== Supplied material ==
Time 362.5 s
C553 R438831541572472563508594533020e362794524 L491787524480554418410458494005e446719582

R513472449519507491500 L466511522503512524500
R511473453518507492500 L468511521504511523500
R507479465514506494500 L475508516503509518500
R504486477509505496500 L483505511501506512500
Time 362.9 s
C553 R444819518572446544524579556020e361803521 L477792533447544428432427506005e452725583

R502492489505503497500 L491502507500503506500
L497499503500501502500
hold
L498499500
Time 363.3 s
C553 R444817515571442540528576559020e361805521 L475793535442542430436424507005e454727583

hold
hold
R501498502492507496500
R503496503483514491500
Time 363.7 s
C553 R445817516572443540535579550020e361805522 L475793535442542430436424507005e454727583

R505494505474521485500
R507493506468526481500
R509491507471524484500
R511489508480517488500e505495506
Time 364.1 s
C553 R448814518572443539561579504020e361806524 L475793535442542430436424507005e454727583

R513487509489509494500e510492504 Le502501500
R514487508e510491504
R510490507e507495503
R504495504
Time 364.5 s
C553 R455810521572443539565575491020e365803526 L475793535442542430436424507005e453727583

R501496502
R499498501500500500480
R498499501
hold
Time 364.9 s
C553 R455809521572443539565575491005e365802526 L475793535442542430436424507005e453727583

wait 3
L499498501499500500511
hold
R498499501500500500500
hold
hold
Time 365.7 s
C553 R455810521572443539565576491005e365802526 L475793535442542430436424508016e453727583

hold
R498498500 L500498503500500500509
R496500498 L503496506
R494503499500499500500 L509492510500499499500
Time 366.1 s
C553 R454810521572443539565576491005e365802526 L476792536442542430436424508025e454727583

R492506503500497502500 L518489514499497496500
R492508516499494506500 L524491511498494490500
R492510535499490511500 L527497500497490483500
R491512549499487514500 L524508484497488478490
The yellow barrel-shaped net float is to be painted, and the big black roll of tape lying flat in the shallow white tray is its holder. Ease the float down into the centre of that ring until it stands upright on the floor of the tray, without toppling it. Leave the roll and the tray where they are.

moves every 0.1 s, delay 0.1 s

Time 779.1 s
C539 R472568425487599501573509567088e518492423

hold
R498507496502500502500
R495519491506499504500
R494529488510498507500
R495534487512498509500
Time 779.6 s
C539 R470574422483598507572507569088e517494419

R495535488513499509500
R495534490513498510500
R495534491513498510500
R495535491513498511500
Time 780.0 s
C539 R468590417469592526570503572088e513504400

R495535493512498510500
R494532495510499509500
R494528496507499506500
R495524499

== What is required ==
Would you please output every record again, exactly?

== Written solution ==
Time 362.5 s
C553 R438831541572472563508594533020e362794524 L491787524480554418410458494005e446719582

R513472449519507491500 L466511522503512524500
R511473453518507492500 L468511521504511523500
R507479465514506494500 L475508516503509518500
R504486477509505496500 L483505511501506512500
Time 362.9 s
C553 R444819518572446544524579556020e361803521 L477792533447544428432427506005e452725583

R502492489505503497500 L491502507500503506500
L497499503500501502500
hold
L498499500
Time 363.3 s
C553 R444817515571442540528576559020e361805521 L475793535442542430436424507005e454727583

hold
hold
R501498502492507496500
R503496503483514491500
Time 363.7 s
C553 R445817516572443540535579550020e361805522 L475793535442542430436424507005e454727583

R505494505474521485500
R507493506468526481500
R509491507471524484500
R511489508480517488500e505495506
Time 364.1 s
C553 R448814518572443539561579504020e361806524 L475793535442542430436424507005e454727583

R513487509489509494500e510492504 Le502501500
R514487508e510491504
R510490507e507495503
R504495504
Time 364.5 s
C553 R455810521572443539565575491020e365803526 L475793535442542430436424507005e453727583

R501496502
R499498501500500500480
R498499501
hold
Time 364.9 s
C553 R455809521572443539565575491005e365802526 L475793535442542430436424507005e453727583

wait 3
L499498501499500500511
hold
R498499501500500500500
hold
hold
Time 365.7 s
C553 R455810521572443539565576491005e365802526 L475793535442542430436424508016e453727583

hold
R498498500 L500498503500500500509
R496500498 L503496506
R494503499500499500500 L509492510500499499500
Time 366.1 s
C553 R454810521572443539565576491005e365802526 L476792536442542430436424508025e454727583

R492506503500497502500 L518489514499497496500
R492508516499494506500 L524491511498494490500
R492510535499490511500 L527497500497490483500
R491512549499487514500 L524508484497488478490
The yellow barrel-shaped net float is to be painted, and the big black roll of tape lying flat in the shallow white tray is its holder. Ease the float down into the centre of that ring until it stands upright on the floor of the tray, without toppling it. Leave the roll and the tray where they are.

moves every 0.1 s, delay 0.1 s

Time 779.1 s
C539 R472568425487599501573509567088e518492423

hold
R498507496502500502500
R495519491506499504500
R494529488510498507500
R495534487512498509500
Time 779.6 s
C539 R470574422483598507572507569088e517494419

R495535488513499509500
R495534490513498510500
R495534491513498510500
R495535491513498511500
Time 780.0 s
C539 R468590417469592526570503572088e513504400

R495535493512498510500
R494532495510499509500
R494528496507499506500
R495524499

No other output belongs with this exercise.